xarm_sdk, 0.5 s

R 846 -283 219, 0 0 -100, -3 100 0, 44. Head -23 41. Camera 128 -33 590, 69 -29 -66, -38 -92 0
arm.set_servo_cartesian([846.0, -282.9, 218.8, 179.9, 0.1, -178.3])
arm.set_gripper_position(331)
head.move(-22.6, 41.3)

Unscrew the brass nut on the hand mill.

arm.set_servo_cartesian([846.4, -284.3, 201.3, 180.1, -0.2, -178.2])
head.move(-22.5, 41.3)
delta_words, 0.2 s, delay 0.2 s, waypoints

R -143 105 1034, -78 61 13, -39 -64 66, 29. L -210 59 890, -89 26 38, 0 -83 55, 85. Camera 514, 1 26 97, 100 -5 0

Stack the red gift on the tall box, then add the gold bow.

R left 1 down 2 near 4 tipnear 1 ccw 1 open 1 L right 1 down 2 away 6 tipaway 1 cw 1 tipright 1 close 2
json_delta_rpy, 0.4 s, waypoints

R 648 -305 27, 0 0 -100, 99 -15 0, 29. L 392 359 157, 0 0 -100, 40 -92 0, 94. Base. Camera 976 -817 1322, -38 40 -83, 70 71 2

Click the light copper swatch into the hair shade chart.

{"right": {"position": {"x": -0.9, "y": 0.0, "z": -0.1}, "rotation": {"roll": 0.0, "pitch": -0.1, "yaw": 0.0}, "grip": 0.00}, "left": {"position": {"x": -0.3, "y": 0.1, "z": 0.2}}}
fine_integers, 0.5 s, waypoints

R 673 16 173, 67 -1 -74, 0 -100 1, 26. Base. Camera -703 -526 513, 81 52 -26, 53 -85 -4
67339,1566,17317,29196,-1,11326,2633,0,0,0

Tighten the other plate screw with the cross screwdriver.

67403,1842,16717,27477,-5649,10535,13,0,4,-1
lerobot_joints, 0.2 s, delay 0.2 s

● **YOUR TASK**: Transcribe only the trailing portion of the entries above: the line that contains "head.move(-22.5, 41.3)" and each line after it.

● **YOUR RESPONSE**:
head.move(-22.5, 41.3)
delta_words, 0.2 s, delay 0.2 s, waypoints

R -143 105 1034, -78 61 13, -39 -64 66, 29. L -210 59 890, -89 26 38, 0 -83 55, 85. Camera 514, 1 26 97, 100 -5 0

Stack the red gift on the tall box, then add the gold bow.

R left 1 down 2 near 4 tipnear 1 ccw 1 open 1 L right 1 down 2 away 6 tipaway 1 cw 1 tipright 1 close 2
json_delta_rpy, 0.4 s, waypoints

R 648 -305 27, 0 0 -100, 99 -15 0, 29. L 392 359 157, 0 0 -100, 40 -92 0, 94. Base. Camera 976 -817 1322, -38 40 -83, 70 71 2

Click the light copper swatch into the hair shade chart.

{"right": {"position": {"x": -0.9, "y": 0.0, "z": -0.1}, "rotation": {"roll": 0.0, "pitch": -0.1, "yaw": 0.0}, "grip": 0.00}, "left": {"position": {"x": -0.3, "y": 0.1, "z": 0.2}}}
fine_integers, 0.5 s, waypoints

R 673 16 173, 67 -1 -74, 0 -100 1, 26. Base. Camera -703 -526 513, 81 52 -26, 53 -85 -4
67339,1566,17317,29196,-1,11326,2633,0,0,0

Tighten the other plate screw with the cross screwdriver.

67403,1842,16717,27477,-5649,10535,13,0,4,-1
lerobot_joints, 0.2 s, delay 0.2 s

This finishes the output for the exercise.